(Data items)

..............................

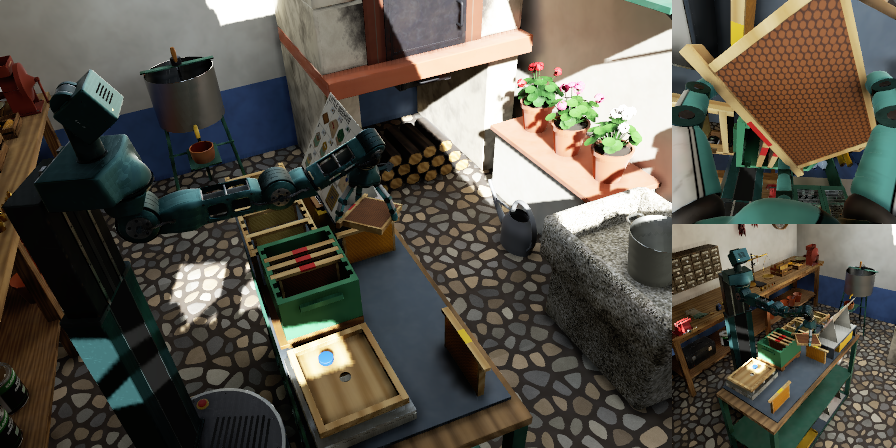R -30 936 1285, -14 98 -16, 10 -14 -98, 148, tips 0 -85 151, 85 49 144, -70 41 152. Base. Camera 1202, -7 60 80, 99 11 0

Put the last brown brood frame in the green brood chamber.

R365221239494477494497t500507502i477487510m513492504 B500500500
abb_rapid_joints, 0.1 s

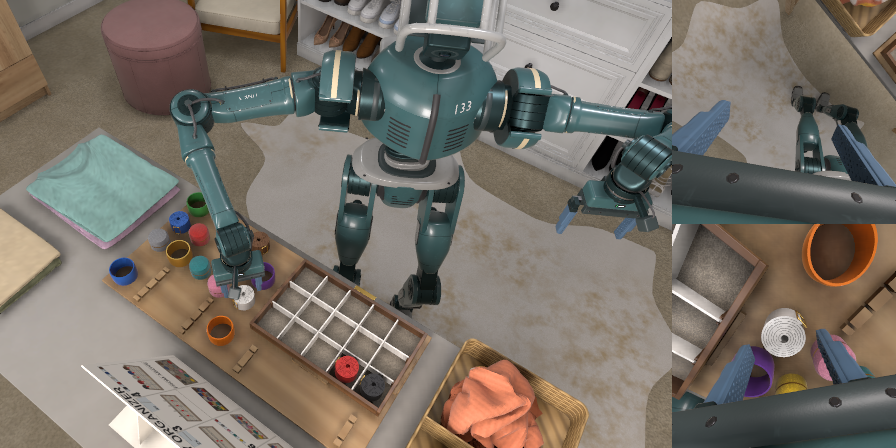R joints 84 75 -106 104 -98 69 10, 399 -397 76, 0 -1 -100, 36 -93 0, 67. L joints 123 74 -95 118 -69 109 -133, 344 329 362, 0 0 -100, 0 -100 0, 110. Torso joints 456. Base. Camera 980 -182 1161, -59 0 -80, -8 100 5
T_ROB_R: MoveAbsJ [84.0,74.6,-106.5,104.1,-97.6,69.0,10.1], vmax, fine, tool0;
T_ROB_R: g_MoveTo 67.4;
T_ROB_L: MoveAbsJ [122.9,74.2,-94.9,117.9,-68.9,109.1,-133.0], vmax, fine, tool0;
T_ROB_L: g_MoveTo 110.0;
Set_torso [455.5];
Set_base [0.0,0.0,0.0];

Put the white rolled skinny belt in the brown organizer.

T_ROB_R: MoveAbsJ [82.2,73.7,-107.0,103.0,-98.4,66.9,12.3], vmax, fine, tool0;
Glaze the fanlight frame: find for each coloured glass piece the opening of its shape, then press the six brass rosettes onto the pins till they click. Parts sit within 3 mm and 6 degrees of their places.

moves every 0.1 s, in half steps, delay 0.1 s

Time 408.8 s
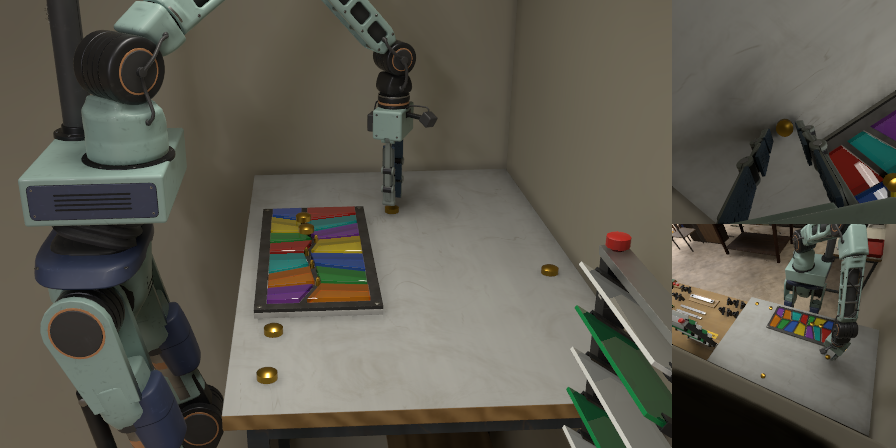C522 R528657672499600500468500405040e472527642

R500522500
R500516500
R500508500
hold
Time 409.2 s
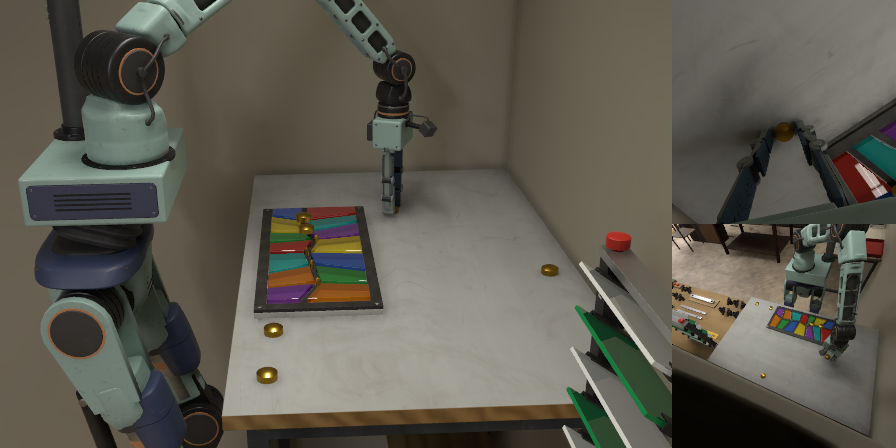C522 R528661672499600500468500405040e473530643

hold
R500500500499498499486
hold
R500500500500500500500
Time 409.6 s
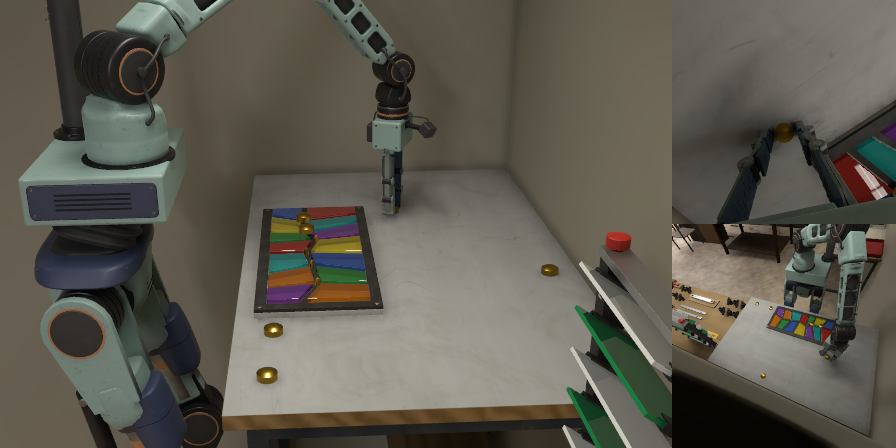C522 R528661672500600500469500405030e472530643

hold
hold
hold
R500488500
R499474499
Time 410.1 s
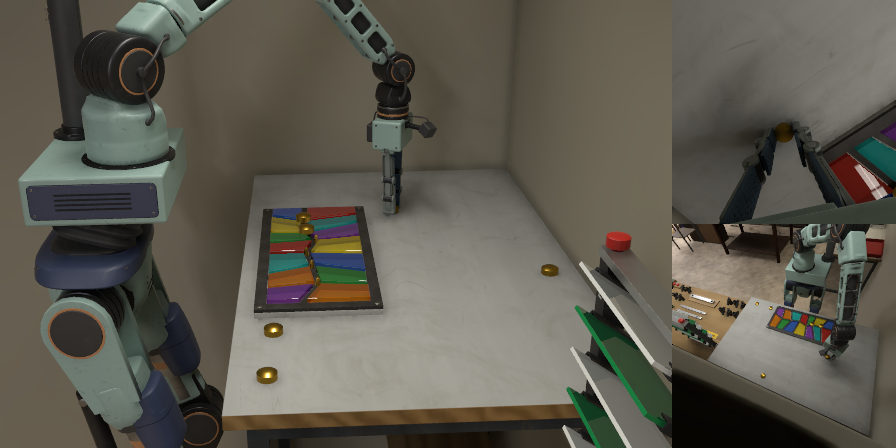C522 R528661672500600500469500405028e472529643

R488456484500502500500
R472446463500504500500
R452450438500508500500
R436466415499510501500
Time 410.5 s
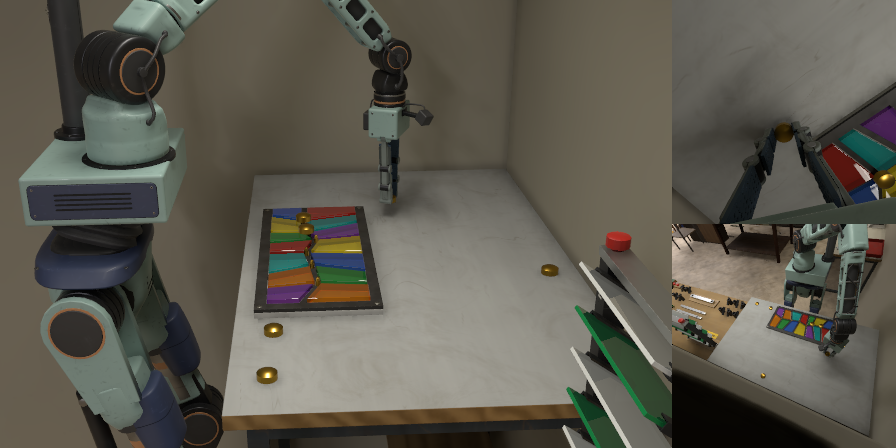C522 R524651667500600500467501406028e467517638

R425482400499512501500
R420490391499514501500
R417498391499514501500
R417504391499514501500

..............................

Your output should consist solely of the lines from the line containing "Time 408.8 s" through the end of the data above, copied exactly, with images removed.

Time 408.8 s
C522 R528657672499600500468500405040e472527642

R500522500
R500516500
R500508500
hold
Time 409.2 s
C522 R528661672499600500468500405040e473530643

hold
R500500500499498499486
hold
R500500500500500500500
Time 409.6 s
C522 R528661672500600500469500405030e472530643

hold
hold
hold
R500488500
R499474499
Time 410.1 s
C522 R528661672500600500469500405028e472529643

R488456484500502500500
R472446463500504500500
R452450438500508500500
R436466415499510501500
Time 410.5 s
C522 R524651667500600500467501406028e467517638

R425482400499512501500
R420490391499514501500
R417498391499514501500
R417504391499514501500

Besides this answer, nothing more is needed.